- #BEST ALLOCATION UNIT SIZE FOR EXFAT MAC AND PC FOR MAC#
- #BEST ALLOCATION UNIT SIZE FOR EXFAT MAC AND PC MAC OS#
- #BEST ALLOCATION UNIT SIZE FOR EXFAT MAC AND PC DRIVERS#
- #BEST ALLOCATION UNIT SIZE FOR EXFAT MAC AND PC UPDATE#
Besides, it's much easier to connect a drive to usb and start using it.Īs for the file format, I have a stack of NTFS hard disk. The big issue is that my house isn't wire for ethernet and the mac doesn't come with an ethernet port, so I can't test this out yet. I have some USB key but they usually have write speed slower than a hard drive. It took like 8 hours, but it appears to be working. After that I was able to copy 1.8 Tb worth of data to it.

As a test, I made a 4.5 Tb exFat volume under Veracrypt with 256K unit allocation. In addition, I don't like that the driver exists as a system extension. I haven't gotten a response from Paragon so I do not feel right using the product. I also made a mistake in my section about exfat allocation. I tried both format under veracrypt and notice that it was not significantly slower than NTFS.
#BEST ALLOCATION UNIT SIZE FOR EXFAT MAC AND PC UPDATE#
I am concern that Apple will one day push an update that locks out that functionality.
#BEST ALLOCATION UNIT SIZE FOR EXFAT MAC AND PC DRIVERS#
All of the drivers run as kernel extensions and require reduction of security on a M1 mac. I contacted Paragon, but don't have a response either. Paragon worked but it was pretty weird that it had issues with unit allocation as the drive got bigger.

The Tuxera driver plain didn't work and when I contacted them, they didn't respond.

The general recommendation is to use exFat to be compatible across windows, linux, and Mac. NTFS is faster than exfat least for copying large files. What this tells me is that exFat is significantly slower on the Mac than PC, while NTFS has essentially the same performance as PC.
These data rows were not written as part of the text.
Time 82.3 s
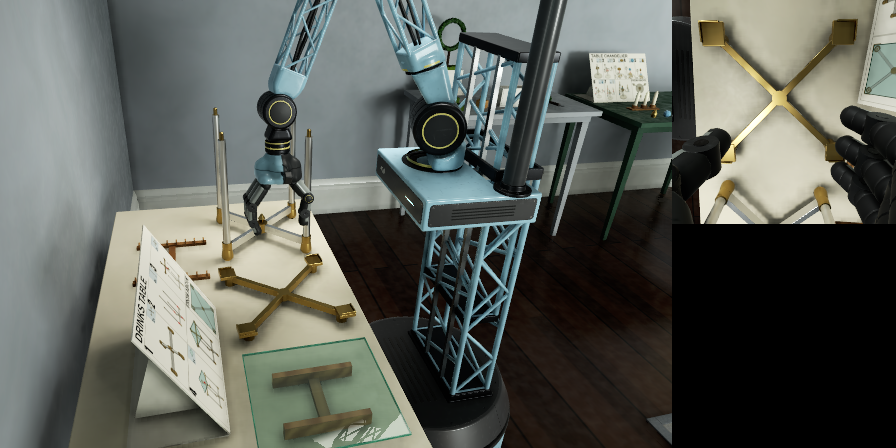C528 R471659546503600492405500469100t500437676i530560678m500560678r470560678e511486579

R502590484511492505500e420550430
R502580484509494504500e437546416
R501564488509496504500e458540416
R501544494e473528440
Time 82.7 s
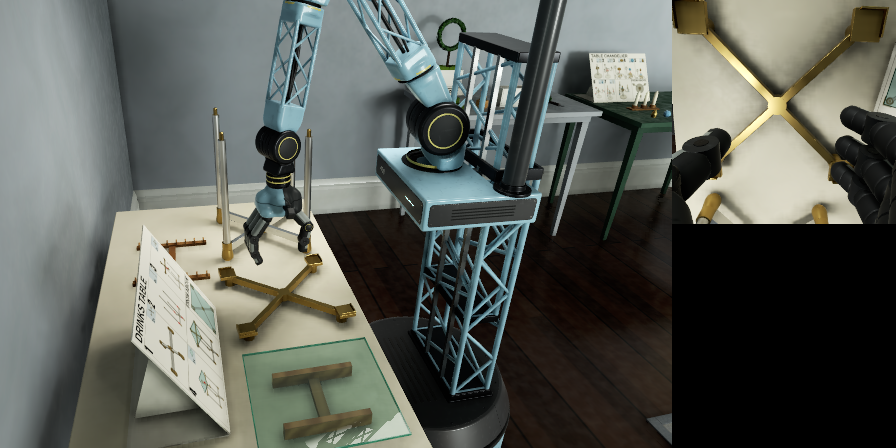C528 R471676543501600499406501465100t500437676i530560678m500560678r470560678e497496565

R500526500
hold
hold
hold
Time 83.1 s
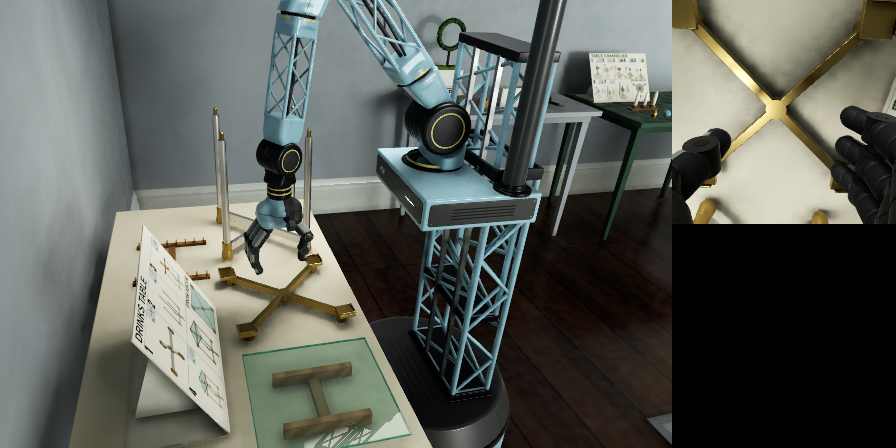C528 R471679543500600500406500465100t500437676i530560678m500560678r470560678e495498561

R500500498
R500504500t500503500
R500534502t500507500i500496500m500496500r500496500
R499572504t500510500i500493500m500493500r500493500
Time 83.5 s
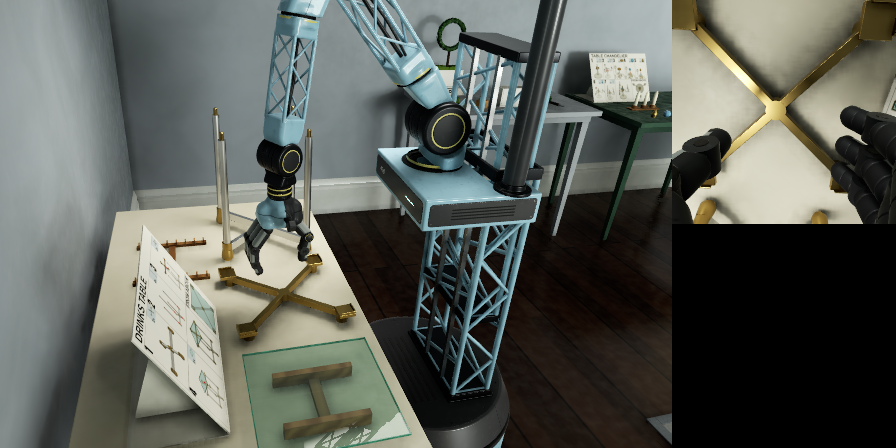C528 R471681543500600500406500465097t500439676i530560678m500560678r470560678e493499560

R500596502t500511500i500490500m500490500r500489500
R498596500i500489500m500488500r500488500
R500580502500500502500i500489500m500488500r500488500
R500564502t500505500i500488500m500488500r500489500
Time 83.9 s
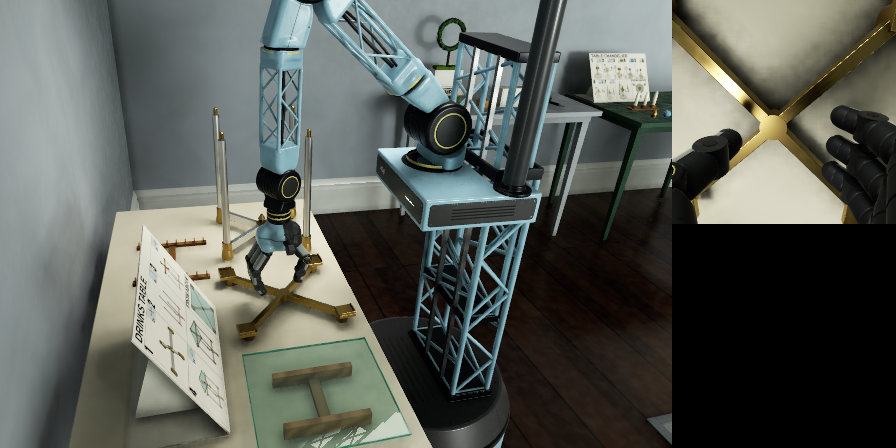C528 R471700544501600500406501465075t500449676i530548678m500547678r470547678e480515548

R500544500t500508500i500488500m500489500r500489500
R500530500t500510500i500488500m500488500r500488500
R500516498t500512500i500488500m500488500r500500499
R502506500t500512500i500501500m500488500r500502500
#BEST ALLOCATION UNIT SIZE FOR EXFAT MAC AND PC FOR MAC#
NTFS - using Paragon NTFS for Mac (note Mac by default do not have NTFS write) Both are writing to a 5 Tb USB 3 Seagate Expansion Portable drive (not a SSD). On the mac side, I am using a Mac Air M1. For the Windows, I ran a i7-6700K box with a Samsung Evo 950 SSD. Let's take a look at the following benchmark, which I did by copying some around 34.2 GB plex video. What was surprising is that it was slower than NTFS on the Mac. What was not surprising is that it was slower than the windows implementation. The take away is that if you want a exfat external drive that works with both Mac and PC, make sure you format it on the Mac or set the unit allocation size to between 128K and 1024K.Īnother aspect of exFat is that the performance is significantly slower than the base file format. For example 512 byte per sector x 8 sectors per cluster = 4096 byte or 4K. Just to clarify what unit allocation mean, it's the bytes per sector x sectors per cluster.
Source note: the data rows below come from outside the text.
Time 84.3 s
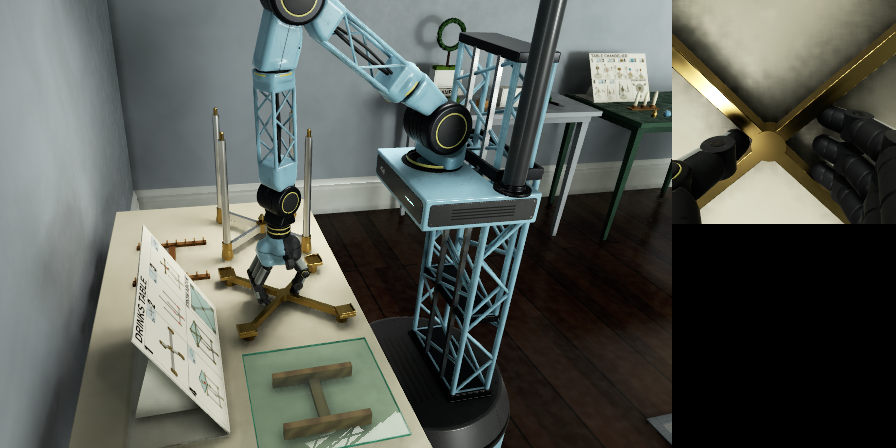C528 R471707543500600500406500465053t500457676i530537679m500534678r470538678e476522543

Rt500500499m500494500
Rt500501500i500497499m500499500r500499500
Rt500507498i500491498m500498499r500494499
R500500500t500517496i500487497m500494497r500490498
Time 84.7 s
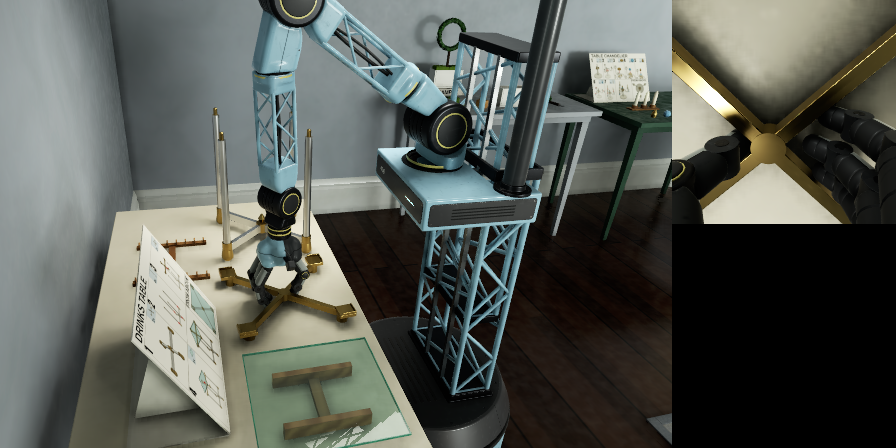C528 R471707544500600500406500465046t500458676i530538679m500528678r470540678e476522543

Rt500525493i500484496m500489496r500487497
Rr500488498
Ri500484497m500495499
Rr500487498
Make sure that the drive mounts on both both machines. If you format it on the PC, make sure that you format it with allocation between 128K and 1024K. In fact, Macs will not mount the 5 Tb drive if it's less than 128K unit allocation and greater than 1024K unit allocation. For a 5 Tb drive, Macs will default to 256K. This is because on larger drives, the Mac will expand a larger Unit allocation, which may be different than the default on a PC. If your drive is formatted with unit allocation larger than that, it will fail to mount. Mac Big Sur can only mount drives with a unit allocation size of 1024K or less. After some experimentation, it turns out to be a unit allocation issue. When I connect an exfat drive formatted on a PC, it refused to mount on the Mac.
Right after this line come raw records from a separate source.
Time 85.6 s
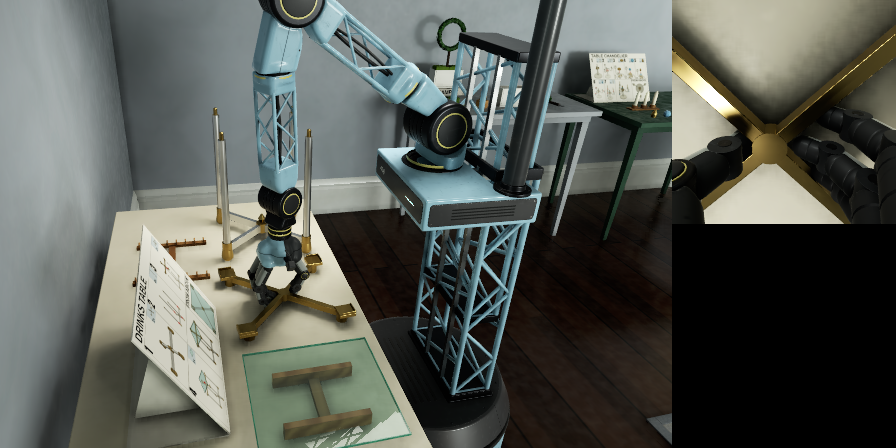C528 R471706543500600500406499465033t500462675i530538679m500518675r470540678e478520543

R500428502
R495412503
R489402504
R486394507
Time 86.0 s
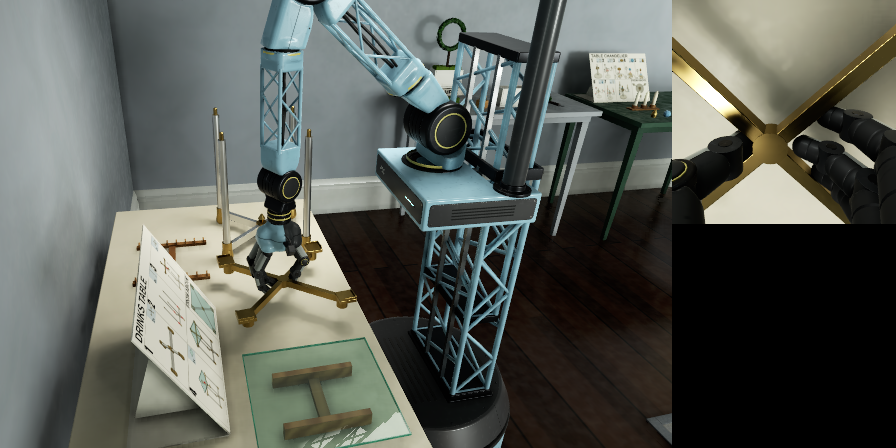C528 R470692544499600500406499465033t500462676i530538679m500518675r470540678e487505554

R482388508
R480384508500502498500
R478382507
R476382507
#BEST ALLOCATION UNIT SIZE FOR EXFAT MAC AND PC MAC OS#
I notice two things about the Mac OS Big Sur implementation of exfat For this post, we will limit the discussion to exfat. I attempted to hook up some usb drives to the Mac and notice a number of different problems: 1) native support for NTFS is rather limited. Recently, I became a Mac user again (I was one back in the 90's).